Après des débuts canons dans le cadre du salon Auto Expo, en avril dernier, la hype «Deux-ster» n’est pas retombée, semble-t-il ! Pas moins de 5 583 Duster (première et deuxième génération réunies) ont été écoulés lors des huit premiers mois de 2018. A comparer aux 6 291 unités commercialisées en 2017, sur une année pleine donc, ce qui faisait déjà du SUV franco-roumain le best-seller sur le segment des SUV. La barre des      8 000 Duster vendus (voire celle des 9 000) pourrait être franchie cette année.

Evidemment, les prix du Duster II, «stabilisés» par rapport à ceux de la génération suppléée et, par conséquent, proprement imbattables, ne sont pas étrangers à ce bel état de forme. Dans un «marché de prix» comme le nôtre, pouvoir accéder à un SUV aux prestations honorables, à un tarif défiant toute concurrence, même celle provenant des citadines des marques généralistes, a été perçu, très vite, comme une véritable aubaine.

Cela dit, avec le nouvel opus, les perceptions évoluent. L’argument du prix parle toujours autant aux automobilistes. Mais le «Deux-ster» avance tellement d’autres qualités que ses tarifs n’apparaissent plus désormais que comme la cerise sur le gâteau.
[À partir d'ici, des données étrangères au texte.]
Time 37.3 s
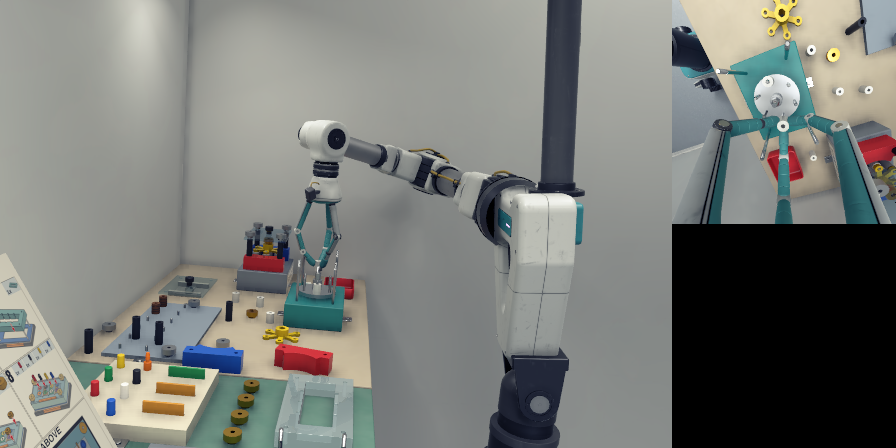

Et, forcément, la part du gâteau qu’il lorgne est plus généreuse, au sein de sa famille comme face à ses concurrents.

Confort, mais fort…

L’évolution est perceptible au plan technique, même si le Duster est toujours bâti sur la même plateforme. Le bloc avant, composé du berceau, du tablier et des longerons, a été rigidifié, ce qui devrait faire un bien fou à la tenue de route. C’est, toutefois, en termes de confort et d’art de vivre que la nouvelle génération marque les esprits. Dacia a eu la main lourde sur l’isolant phonique ! L’inconfort sonore et les vibrations étaient les points noirs de la génération antérieure. C’est de l’histoire ancienne, désormais !

A bord du nouveau Duster, le silence est d’or, dorénavant. Mais, avant même de mettre en branle le moteur et de rouler, c’est la «beauté intérieure» qui interpelle. Elle progresse de manière notable. La présentation intérieure, plus valorisante et plus moderne, n’a guère plus rien à voir avec celle des premières Logan et Sandero.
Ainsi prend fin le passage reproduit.